On Wed, May 16, 2018 at 02:43:09PM -0700, Rick Stevens wrote:
On 05/16/2018 02:11 PM, Samuel Sieb wrote:
> On 05/16/2018 02:05 PM, Patrick Dupre wrote:
>> This is correct, but
>> if I do:
>> print "#" > "tmptmp.txt" ;
>> after
>> print $1 $2 > "tmptmp.txt" ;
>>
>> then I get ^M
>> in my file
>> I do not have the ^M if I only make print $1 $2 > "tmptmp.txt" ;
>> and never make a print "#"
>>
>> Can I avoid these ^M
>> ?
>
> This really isn't the right place for this kind of question, but at
> least provide a full example of what you're trying to do. You aren't
> providing enough info to get a useful response.
I agree with Sam that you aren't providing enough info. I think
you're saying you're essentially doing (in gawk):
print $1 $2 > "tmptmp.txt";
print "#" > "tmptmp.txt";
True in shell, not in awk. If the file names match,
only the first encountered '>' overwrites the file.
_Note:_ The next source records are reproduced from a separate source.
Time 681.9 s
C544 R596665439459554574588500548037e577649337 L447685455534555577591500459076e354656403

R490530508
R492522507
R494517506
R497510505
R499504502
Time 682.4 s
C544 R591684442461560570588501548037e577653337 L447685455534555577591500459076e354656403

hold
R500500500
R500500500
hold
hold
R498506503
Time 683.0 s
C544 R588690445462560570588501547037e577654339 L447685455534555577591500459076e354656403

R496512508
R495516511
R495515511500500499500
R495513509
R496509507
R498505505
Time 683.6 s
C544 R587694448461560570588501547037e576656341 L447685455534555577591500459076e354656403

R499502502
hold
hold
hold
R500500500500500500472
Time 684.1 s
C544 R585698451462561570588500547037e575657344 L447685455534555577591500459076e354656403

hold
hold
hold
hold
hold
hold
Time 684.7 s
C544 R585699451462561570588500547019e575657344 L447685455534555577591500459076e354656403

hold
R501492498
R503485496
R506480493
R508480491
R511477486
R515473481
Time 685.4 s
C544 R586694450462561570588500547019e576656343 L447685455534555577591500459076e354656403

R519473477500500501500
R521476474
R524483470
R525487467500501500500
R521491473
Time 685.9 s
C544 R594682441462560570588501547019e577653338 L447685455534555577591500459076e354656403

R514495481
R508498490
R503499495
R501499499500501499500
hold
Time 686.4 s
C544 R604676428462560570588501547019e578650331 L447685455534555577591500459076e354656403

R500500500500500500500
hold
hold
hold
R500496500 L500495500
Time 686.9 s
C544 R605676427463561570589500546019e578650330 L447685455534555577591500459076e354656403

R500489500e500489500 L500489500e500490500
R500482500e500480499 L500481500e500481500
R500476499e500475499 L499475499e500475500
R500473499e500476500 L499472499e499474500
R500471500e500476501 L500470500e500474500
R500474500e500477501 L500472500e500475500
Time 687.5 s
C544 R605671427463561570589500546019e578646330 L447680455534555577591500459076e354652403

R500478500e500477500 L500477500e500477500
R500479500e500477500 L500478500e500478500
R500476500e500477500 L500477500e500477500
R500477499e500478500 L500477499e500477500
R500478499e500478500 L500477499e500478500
The ">>" is needed to avoid overwriting a file that
exists at the start of the program (like a logfile).
And ending up with a "^M" in your file. First off, the second line
would overwrite anything you did in the first line (you need to use a
">>" to APPEND data to an existing file...just like in the shell), and
the "^M" probably indicates a carriage return in the file. If you
changed the ORS (output record separator) to a carriage return from it's
default value of newline, that's what you'd get.
I just noted the output file name with a ".txt" extension.
Might gawk assume this is a "windows text file" and add
a \r instead of \n?
Try a different output file name.
Patrick, this isn't the first time (or second or third)
you've posted
a question with absolutely no context about what you're trying to do.
If you want help, you HAVE to tell us what you're trying to accomplish.